CUARENTENA
Hacia las nueve me empiezan unos horrorosos espasmos de estómago. Estoy tumbada en la cama, completamente encogida, con las rodillas bajo la mandíbula para poder soportar el dolor. Así no puedo amamantar a Napirai. Está con su padre y llora. Esta vez, Lketinga se muestra paciente y pasea durante horas cantando por el piso. La niña se calma brevemente, pero después sigue chillando. Hacia la medianoche me siento tan mal que vomito. Devuelvo toda la comida sin digerir. Vomito y vomito sin poder parar. Ya no sale más que un líquido amarillento. El suelo está sucio, pero me siento demasiado mal para limpiarlo. Tengo frío y estoy segura de tener fiebre alta.
Lketinga se muestra preocupado y va a la cabaña de la vecina, pese a lo avanzado de la hora. No pasa mucho tiempo sin que venga a mi lado. Como si fuera lo más natural del mundo, recoge toda la suciedad del suelo. Preocupada, me pregunta si es posible que vuelva a tener la malaria. No lo sé y espero no tener que volver de nuevo al hospital. Los dolores de estómago empiezan a ceder, y puedo volver a estirar las piernas. Ahora también estoy en condiciones de darle el pecho a Napirai.
Se marcha la vecina, y mi marido duerme sobre un segundo colchón, junto a mi cama. Por la mañana me encuentro pasablemente y tomo el chai que Lketinga ha preparado. Pero media hora más tarde, el té sale incontroladamente de mi boca como de un surtidor. Al mismo tiempo vuelven a empezar los dolores de estómago. Se hacen tan intensos que me pongo en cuclillas en el suelo con las piernas encogidas. Al cabo de algún tiempo, el estómago vuelve a calmarse y empiezo a lavar a la niña y los pañales. Después de unos instantes me siento completamente exhausta, pese a que en esos momentos no tengo ni dolores ni fiebre. Tampoco se presenta el típico escalofrío. Dudo de que sea malaria y creo más bien que se trata de una indigestión.
Durante los dos días siguientes fracasa cualquier intento de comer o beber algo. Los dolores persisten durante más tiempo y con mayor intensidad. El tamaño de mis pechos disminuye, porque no puedo comer nada sin devolverlo. Al cuarto día, he perdido todas mis fuerzas y no soy capaz ya ni de levantarme. Mi amiga viene todos los días y ayuda en lo que puede, pero amamantar a la niña es algo de lo que tengo que ocuparme personalmente.

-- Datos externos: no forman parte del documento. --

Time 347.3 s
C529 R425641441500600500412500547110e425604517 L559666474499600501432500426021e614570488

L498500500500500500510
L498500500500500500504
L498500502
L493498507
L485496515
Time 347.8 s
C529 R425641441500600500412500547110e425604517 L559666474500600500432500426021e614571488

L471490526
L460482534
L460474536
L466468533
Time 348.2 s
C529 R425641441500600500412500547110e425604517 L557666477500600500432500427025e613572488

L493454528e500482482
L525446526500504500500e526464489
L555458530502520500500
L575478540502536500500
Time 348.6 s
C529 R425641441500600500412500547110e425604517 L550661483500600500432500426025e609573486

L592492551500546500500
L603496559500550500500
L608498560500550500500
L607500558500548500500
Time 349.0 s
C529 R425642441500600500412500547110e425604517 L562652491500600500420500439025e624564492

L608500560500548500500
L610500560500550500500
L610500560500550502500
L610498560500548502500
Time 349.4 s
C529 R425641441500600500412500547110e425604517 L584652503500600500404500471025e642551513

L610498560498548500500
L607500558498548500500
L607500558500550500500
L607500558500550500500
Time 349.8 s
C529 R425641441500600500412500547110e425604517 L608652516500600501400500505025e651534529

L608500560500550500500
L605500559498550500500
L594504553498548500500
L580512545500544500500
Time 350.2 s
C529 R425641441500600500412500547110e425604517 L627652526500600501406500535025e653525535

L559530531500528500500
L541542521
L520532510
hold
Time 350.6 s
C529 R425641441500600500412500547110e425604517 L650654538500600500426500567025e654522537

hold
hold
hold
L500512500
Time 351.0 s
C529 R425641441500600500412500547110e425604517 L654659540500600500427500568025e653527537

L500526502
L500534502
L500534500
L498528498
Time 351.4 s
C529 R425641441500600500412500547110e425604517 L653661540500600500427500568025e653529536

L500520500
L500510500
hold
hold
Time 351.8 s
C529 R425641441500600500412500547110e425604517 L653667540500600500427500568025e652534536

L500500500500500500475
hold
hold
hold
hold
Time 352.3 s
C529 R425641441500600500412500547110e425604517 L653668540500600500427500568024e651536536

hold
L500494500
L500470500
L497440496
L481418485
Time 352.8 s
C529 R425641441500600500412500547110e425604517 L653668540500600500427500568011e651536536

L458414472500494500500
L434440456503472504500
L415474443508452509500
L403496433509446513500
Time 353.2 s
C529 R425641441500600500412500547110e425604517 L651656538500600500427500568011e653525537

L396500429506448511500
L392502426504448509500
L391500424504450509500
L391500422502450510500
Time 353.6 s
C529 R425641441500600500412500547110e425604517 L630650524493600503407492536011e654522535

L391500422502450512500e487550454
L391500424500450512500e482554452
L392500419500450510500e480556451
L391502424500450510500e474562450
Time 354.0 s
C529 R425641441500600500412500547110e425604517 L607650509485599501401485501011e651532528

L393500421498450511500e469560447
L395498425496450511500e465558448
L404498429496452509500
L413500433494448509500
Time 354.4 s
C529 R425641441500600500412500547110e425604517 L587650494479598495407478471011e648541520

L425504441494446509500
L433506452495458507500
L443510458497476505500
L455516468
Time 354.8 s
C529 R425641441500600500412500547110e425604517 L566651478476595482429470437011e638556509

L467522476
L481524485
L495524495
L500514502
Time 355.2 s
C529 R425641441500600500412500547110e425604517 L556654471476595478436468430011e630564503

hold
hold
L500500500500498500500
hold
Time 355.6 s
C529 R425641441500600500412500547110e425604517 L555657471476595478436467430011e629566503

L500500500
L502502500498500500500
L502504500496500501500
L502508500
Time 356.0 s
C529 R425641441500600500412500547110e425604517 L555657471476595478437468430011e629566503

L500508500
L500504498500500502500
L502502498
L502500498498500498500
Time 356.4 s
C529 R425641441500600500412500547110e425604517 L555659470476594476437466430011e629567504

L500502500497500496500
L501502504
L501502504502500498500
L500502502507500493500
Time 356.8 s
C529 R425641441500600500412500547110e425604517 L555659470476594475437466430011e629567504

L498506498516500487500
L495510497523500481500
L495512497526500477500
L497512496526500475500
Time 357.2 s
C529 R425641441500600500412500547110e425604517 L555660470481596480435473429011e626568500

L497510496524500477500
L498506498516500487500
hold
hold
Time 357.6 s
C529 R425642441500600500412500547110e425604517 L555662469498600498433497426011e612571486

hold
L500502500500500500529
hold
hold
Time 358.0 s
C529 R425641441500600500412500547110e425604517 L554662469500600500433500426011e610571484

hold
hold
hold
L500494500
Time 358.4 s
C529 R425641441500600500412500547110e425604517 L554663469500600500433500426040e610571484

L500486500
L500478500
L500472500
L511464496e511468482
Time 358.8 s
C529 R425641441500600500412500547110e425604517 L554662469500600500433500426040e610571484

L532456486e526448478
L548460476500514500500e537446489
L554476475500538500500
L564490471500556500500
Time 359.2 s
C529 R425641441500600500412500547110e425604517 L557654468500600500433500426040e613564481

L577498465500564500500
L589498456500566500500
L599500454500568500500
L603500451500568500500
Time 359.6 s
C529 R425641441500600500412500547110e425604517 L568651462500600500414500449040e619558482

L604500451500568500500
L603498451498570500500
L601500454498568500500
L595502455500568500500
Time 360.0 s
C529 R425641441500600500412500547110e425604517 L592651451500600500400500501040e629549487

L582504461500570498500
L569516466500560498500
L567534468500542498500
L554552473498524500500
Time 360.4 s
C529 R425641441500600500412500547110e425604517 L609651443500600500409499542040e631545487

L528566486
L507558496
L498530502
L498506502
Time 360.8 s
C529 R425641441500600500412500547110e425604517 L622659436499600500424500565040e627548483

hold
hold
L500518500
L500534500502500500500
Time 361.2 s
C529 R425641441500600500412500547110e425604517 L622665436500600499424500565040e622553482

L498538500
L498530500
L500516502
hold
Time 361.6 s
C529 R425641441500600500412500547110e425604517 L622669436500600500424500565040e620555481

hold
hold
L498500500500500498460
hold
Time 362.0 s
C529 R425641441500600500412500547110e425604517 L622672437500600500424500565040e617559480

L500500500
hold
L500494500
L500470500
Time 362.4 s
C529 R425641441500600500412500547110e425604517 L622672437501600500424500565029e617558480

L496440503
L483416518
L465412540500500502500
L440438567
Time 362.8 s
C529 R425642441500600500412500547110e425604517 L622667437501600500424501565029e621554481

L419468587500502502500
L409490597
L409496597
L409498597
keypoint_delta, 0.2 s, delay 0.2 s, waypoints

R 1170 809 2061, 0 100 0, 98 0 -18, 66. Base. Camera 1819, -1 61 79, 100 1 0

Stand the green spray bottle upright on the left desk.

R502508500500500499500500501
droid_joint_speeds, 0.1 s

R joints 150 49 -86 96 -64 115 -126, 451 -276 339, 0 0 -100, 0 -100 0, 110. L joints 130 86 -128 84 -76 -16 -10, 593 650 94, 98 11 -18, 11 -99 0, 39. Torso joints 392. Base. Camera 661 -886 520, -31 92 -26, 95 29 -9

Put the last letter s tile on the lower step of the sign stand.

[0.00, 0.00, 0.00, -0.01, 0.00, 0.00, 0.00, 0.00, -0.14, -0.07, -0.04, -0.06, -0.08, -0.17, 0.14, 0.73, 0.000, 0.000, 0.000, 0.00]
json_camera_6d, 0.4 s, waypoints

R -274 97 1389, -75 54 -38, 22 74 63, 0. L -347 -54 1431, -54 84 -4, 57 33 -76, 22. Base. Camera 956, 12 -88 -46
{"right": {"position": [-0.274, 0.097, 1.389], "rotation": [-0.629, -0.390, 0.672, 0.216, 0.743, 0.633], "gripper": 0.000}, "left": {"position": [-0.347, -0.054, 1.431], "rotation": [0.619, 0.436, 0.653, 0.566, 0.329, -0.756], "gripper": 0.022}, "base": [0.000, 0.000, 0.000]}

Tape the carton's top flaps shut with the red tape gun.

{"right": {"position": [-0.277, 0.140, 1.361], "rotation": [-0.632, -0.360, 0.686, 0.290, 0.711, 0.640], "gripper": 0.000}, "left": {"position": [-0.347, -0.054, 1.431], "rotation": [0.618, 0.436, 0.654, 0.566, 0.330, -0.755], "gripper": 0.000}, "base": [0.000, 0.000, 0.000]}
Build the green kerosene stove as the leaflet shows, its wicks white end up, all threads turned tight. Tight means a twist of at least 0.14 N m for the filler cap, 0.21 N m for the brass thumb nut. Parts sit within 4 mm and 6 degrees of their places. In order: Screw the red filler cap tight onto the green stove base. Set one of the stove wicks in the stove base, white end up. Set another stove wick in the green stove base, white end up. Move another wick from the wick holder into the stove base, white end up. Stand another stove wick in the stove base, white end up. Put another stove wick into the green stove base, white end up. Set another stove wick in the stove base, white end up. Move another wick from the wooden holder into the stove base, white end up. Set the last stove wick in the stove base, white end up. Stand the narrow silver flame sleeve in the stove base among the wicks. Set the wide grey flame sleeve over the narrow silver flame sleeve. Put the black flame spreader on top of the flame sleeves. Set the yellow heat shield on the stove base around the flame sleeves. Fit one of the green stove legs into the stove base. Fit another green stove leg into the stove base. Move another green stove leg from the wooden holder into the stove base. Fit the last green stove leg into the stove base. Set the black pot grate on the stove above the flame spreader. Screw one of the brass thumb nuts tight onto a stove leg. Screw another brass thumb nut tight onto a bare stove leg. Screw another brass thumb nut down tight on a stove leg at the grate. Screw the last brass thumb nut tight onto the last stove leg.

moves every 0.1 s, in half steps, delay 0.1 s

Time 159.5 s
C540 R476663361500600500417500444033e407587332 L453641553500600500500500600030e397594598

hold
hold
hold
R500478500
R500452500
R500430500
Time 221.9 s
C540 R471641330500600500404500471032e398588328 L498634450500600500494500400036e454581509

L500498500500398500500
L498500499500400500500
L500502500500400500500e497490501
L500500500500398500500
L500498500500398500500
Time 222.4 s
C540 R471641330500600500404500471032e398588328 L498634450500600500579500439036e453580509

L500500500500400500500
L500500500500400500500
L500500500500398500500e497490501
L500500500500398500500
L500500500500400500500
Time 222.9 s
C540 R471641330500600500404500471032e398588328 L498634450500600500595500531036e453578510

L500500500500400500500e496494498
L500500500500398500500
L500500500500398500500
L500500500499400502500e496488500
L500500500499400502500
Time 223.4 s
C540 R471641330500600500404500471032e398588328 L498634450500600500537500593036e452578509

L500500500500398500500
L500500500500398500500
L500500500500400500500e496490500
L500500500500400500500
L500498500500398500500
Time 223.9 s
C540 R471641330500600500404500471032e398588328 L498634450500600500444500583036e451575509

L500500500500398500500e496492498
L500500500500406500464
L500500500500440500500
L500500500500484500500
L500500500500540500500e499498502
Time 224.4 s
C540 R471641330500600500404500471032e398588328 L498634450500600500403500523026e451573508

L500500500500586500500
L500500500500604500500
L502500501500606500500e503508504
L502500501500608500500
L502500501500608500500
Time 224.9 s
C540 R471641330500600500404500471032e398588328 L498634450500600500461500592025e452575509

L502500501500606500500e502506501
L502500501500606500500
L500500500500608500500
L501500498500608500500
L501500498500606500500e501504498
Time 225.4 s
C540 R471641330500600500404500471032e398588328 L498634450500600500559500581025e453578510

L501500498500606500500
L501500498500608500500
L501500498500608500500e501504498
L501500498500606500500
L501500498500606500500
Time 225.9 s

Hoy la madre de Lketinga viene a vernos, porque él fue a buscarla. Me mira y me aprieta el estómago, con lo cual me causa un dolor infernal. Luego señala mis ojos, diciendo que están amarillos y que también mi rostro tiene un extraño color. Quiere saber qué es lo que he comido. Pero hace ya mucho tiempo que mi cuerpo no retiene nada más que agua. Napirai grita y pide el pecho, pero ya no puedo sostenerla, porque no soy capaz de incorporarme sola. La madre de Lketinga me la coloca en mi pecho flácido. Dudo de que tenga aún bastante leche y me preocupa el pensar qué otra cosa puede tomar la niña. Como tampoco la madre de Lketinga sabe de ningún remedio contra esta enfermedad, decidimos ir al hospital de Wamba.
Lketinga conduce mientras mi amiga sostiene a Napirai. Yo estoy demasiado débil. Naturalmente, en el camino se nos vuelve a reventar un neumático. Es desesperante, odio este coche. Me siento dificultosamente a la sombra para amamantar a Napirai mientras los otros dos cambian la rueda. A última hora de la tarde llegamos a Wamba. Me arrastro hasta la recepción y pregunto por la doctora suiza. Pasa más de una hora hasta que aparece el médico italiano. Me pregunta en qué consisten mis molestias y me saca sangre. Después de algún tiempo nos enteramos de que no es malaria. Los detalles no los sabrá hasta el día siguiente. Napirai se queda conmigo mientras mi marido y mi amiga regresan, aliviados, a Barsaloi.
Nos vuelven a instalar en la sección de las embarazadas para que Napirai pueda dormir en la camita infantil a mi lado. Como no está acostumbrada a dormirse sin mí, llora todo el tiempo hasta que una enfermera la coloca en mi cama. Inmediatamente se pone a chupar hasta quedarse dormida. A primeras horas de la mañana aparece al fin la doctora suiza. No está nada contenta de volver a verme en este estado junto con mi hija.
Después de examinarme, me comunica el diagnóstico: ¡hepatitis! En el primer momento, no entiendo de qué se trata. Preocupada, me explica que consiste en una ictericia, mejor dicho en la inflamación del hígado y que, además, es contagiosa. Mi hígado ha dejado de procesar los alimentos. La menor ingesta de grasa produce los dolores. Tengo que someterme inmediatamente a un régimen muy severo, tener reposo absoluto y permanecer en cuarentena. Luchando con las lágrimas, pregunto durante cuánto tiempo. Llena de compasión nos mira a Napirai y a mí y dice:
—Seguramente unas seis semanas. Entonces la enfermedad habrá dejado de ser contagiosa, pero aún no estará curada, ni mucho menos.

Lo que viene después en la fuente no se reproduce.